Oliver Glasner gilt als heißer Kandidat beim VfL Wolfsburg (Foto: picture-alliance / Reportdienste, Picture Alliance)

Fußball | Bundesliga Medien: VfB-Kandidat Glasner soll Labbadia-Nachfolger werden

Oliver Glasner gilt als heißer Kandidat für den Trainerposten beim VfB Stuttgart in der kommenden Saison. Doch laut Medienberichten zieht es den Coach des Linzer ASK zum VfL Wolfsburg.

Der Österreicher ist demnach klarer Favorit auf den Trainerposten beim VfL Wolfsburg. Nach einem Bericht des Internetportals "Sportbuzzer" hat der VfL in dieser Woche einen Durchbruch bei den Verhandlungen mit seinem Wunschkandidaten erzielt. (Lesen Sie auch: Oliver Glasner - so tickt der mögliche VfB-Trainer)

Dauer

Glasner ist vertraglich noch bis 2022 an den Linzer ASK gebunden ist.

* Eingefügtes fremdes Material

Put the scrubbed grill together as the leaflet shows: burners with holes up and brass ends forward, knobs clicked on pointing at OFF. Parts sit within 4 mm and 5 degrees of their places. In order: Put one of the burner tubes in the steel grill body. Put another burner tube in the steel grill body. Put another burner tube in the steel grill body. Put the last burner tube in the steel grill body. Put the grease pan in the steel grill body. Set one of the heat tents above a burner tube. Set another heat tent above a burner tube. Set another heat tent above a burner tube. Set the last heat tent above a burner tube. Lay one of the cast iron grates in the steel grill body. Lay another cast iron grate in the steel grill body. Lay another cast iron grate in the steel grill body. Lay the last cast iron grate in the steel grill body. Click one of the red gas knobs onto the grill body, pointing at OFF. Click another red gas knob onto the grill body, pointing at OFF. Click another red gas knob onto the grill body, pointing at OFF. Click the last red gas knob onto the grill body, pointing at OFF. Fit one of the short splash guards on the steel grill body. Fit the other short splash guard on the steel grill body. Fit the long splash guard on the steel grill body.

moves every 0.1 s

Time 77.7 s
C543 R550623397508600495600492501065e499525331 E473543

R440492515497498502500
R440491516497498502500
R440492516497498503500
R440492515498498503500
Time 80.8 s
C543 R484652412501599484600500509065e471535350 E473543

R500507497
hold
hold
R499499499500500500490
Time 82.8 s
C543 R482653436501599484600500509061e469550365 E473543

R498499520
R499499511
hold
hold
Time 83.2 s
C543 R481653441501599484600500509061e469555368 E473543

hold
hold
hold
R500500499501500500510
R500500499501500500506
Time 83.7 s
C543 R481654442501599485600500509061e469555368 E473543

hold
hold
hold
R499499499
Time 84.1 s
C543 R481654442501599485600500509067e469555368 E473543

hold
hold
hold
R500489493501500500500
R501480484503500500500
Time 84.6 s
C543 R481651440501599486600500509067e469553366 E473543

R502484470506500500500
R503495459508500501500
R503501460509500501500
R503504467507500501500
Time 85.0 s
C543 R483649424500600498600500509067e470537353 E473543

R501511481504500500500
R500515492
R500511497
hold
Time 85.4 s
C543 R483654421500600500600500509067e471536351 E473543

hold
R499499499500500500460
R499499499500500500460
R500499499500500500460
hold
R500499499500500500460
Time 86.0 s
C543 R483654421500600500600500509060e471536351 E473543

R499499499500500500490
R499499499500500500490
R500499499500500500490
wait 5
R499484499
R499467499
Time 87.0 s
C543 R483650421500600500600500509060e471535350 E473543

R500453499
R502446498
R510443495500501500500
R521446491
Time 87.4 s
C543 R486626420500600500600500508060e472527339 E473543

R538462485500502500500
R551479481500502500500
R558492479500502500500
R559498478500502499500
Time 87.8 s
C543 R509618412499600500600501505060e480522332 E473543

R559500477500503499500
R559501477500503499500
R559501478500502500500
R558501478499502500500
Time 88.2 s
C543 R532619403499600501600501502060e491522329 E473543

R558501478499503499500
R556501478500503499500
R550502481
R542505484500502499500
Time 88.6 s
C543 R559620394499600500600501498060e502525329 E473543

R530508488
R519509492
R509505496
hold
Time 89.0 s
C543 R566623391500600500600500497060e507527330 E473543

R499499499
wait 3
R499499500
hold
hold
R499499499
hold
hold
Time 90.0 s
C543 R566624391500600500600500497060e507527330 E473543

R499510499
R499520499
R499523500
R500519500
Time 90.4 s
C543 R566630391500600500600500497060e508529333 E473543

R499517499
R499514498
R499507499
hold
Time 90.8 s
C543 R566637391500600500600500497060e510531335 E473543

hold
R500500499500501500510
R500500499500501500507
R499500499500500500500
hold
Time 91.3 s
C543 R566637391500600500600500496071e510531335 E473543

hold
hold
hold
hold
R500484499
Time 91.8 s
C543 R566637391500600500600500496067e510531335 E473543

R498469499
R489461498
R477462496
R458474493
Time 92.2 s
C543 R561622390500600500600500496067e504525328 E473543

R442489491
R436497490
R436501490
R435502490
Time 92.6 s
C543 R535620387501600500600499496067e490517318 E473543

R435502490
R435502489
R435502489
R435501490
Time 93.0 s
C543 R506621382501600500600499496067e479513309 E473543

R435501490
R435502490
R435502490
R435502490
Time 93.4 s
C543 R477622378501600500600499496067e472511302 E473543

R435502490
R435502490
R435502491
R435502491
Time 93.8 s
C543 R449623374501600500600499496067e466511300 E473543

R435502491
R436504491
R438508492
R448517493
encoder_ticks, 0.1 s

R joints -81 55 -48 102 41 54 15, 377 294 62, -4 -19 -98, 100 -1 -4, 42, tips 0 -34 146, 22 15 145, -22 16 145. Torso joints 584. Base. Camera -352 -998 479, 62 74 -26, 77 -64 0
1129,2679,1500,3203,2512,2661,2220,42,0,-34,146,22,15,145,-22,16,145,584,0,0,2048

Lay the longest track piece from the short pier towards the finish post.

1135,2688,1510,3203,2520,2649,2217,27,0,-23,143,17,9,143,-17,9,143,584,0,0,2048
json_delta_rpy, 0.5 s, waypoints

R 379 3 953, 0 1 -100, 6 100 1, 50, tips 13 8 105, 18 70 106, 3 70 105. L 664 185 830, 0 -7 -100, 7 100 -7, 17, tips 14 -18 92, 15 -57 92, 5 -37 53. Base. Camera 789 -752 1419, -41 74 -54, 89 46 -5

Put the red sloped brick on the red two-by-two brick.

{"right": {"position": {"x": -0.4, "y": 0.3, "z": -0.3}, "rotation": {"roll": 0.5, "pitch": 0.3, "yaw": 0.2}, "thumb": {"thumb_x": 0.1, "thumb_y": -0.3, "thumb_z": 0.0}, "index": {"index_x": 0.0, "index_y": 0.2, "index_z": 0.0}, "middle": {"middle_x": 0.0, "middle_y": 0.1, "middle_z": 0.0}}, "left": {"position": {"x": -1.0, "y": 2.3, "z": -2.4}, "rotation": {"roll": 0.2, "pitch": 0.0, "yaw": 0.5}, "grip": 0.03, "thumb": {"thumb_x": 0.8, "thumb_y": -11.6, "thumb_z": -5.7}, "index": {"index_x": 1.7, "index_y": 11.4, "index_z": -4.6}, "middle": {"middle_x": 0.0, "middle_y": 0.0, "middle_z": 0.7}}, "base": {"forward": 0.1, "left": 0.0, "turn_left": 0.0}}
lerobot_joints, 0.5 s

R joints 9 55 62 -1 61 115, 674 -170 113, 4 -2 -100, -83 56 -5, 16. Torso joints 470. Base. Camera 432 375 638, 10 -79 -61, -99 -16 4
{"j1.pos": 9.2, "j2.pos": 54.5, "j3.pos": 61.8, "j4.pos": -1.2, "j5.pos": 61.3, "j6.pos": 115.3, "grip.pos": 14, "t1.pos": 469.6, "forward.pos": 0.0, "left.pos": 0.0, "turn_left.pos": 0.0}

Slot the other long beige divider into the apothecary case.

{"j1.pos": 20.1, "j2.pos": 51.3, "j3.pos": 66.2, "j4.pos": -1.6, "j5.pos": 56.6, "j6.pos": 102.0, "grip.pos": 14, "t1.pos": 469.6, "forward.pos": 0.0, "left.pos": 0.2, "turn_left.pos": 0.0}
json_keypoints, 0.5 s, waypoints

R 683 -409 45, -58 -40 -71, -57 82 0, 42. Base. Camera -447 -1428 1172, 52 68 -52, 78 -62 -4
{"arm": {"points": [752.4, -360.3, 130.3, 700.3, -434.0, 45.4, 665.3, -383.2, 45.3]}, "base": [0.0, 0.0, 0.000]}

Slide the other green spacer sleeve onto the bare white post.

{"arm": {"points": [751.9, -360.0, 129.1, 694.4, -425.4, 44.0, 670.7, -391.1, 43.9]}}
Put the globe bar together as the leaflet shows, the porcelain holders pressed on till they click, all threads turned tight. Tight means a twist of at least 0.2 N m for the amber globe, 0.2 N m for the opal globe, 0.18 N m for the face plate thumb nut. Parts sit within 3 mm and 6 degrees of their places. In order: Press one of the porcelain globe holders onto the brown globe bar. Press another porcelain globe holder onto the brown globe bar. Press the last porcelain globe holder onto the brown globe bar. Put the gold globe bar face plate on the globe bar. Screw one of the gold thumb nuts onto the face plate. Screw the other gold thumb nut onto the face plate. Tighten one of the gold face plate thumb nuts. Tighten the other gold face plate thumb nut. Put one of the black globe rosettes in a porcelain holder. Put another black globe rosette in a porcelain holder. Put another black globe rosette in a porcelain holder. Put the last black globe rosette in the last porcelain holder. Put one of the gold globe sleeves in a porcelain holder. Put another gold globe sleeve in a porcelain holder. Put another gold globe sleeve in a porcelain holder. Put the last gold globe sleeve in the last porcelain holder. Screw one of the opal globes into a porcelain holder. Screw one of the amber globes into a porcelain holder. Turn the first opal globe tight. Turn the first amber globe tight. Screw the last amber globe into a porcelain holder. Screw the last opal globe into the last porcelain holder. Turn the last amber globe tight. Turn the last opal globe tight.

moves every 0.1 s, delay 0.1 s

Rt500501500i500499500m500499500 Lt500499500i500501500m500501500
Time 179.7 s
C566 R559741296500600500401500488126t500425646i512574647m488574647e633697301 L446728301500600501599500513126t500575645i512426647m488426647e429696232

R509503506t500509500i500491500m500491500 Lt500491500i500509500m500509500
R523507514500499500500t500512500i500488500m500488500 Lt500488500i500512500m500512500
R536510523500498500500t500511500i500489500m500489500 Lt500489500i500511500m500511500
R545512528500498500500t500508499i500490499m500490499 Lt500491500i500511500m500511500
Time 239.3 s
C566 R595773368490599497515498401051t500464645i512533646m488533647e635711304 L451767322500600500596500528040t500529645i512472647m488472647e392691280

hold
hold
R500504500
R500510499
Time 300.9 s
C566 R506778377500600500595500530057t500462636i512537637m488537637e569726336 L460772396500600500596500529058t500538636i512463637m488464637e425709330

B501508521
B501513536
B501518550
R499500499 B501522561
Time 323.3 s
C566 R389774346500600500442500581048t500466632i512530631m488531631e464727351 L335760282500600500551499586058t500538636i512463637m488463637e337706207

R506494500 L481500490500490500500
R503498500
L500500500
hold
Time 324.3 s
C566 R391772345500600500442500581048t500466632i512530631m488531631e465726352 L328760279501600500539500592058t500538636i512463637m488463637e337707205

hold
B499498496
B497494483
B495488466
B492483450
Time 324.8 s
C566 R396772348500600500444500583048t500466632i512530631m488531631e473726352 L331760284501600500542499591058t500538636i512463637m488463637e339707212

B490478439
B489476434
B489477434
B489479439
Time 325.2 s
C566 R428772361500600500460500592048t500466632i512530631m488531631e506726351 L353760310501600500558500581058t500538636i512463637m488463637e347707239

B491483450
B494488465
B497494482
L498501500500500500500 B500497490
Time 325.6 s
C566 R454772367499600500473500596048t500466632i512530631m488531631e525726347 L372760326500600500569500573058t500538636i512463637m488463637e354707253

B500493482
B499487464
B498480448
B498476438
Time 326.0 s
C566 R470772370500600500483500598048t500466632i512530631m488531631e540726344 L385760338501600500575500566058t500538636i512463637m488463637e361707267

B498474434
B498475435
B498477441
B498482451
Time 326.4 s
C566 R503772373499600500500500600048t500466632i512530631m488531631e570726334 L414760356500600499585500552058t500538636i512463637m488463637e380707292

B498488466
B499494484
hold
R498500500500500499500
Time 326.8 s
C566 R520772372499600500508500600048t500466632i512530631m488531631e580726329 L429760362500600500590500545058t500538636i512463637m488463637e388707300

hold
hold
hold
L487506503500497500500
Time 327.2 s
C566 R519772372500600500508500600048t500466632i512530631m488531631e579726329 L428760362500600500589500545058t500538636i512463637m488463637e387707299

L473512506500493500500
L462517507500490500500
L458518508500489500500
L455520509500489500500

Der 44-Jährige arbeitet seit 2015 für den LASK, den er zunächst in die österreichische Bundesliga und dort aktuell bis auf den zweiten Tabellenplatz hinter Serienmeister Red Bull Salzburg führte.

Es gibt auch noch andere Kandidaten

Auch "bild.de" nennt Glasner vor Gerardo Seoane vom Schweizer Meister Young Boys Bern sowie dem früheren Chelsea- und Tottenham-Trainer André Villas-Boas aus Portugal als heißesten Anwärter auf die Nachfolge des nach dieser Saison scheidenden Bruno Labbadia. Der Verein kommentierte die Berichte auf Nachfrage nicht. Sport-Geschäftsführer Jörg Schmadtke hatte jedoch bereits am vergangenen Wochenende nach der 0:2-Niederlage bei RB Leipzig gesagt: "Die Gespräche sind weitestgehend abgeschlossen."

Zuletzt hatte die österreichische "Sportzeitung" berichtet, dass Glasner zur neuen Saison den VfB Stuttgart übernehmen soll und sich dabei auf Informationen aus dem Umfeld des 44-Jährigen berufen. Auch im Falle eines VfB-Abstiegs sei Glasner demnach bereit, den Traditionsklub zu übernehmen.

Weinzierls Zukunft fraglich

Bei den Schwaben scheint Trainer Markus Weinzierl unabhängig vom möglichen Klassenerhalt keine Zukunft über die Saison hinaus zu besitzen. Sein Vertrag läuft noch bis 2020. Weinzierl ist es bisher nicht gelungen, die Schwaben aus dem Tabellen-Keller zu führen. Derzeit liegt der VfB auf dem Relegationsrang 16.